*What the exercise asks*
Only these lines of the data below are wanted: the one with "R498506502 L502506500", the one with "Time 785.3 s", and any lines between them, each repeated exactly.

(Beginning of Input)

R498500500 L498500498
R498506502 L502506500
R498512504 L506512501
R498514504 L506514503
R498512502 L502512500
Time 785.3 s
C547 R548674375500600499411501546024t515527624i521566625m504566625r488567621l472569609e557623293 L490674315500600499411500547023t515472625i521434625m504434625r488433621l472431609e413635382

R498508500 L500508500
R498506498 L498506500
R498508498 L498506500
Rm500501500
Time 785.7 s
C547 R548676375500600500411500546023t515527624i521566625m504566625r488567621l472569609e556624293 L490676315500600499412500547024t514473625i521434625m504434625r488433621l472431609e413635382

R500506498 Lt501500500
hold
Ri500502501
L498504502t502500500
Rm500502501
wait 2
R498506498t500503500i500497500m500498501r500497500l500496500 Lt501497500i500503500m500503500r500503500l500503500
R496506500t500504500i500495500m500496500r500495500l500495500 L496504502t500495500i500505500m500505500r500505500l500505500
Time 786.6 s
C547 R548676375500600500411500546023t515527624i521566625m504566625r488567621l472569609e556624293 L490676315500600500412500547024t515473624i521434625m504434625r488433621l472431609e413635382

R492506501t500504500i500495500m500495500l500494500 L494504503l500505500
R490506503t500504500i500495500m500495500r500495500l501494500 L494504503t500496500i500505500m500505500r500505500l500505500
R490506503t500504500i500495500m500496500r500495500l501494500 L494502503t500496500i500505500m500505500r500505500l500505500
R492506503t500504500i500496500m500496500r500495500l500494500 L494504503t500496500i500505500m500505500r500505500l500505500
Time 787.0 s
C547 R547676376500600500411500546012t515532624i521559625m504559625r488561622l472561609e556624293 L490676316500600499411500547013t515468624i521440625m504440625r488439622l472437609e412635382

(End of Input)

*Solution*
R498506502 L502506500
R498512504 L506512501
R498514504 L506514503
R498512502 L502512500
Time 785.3 s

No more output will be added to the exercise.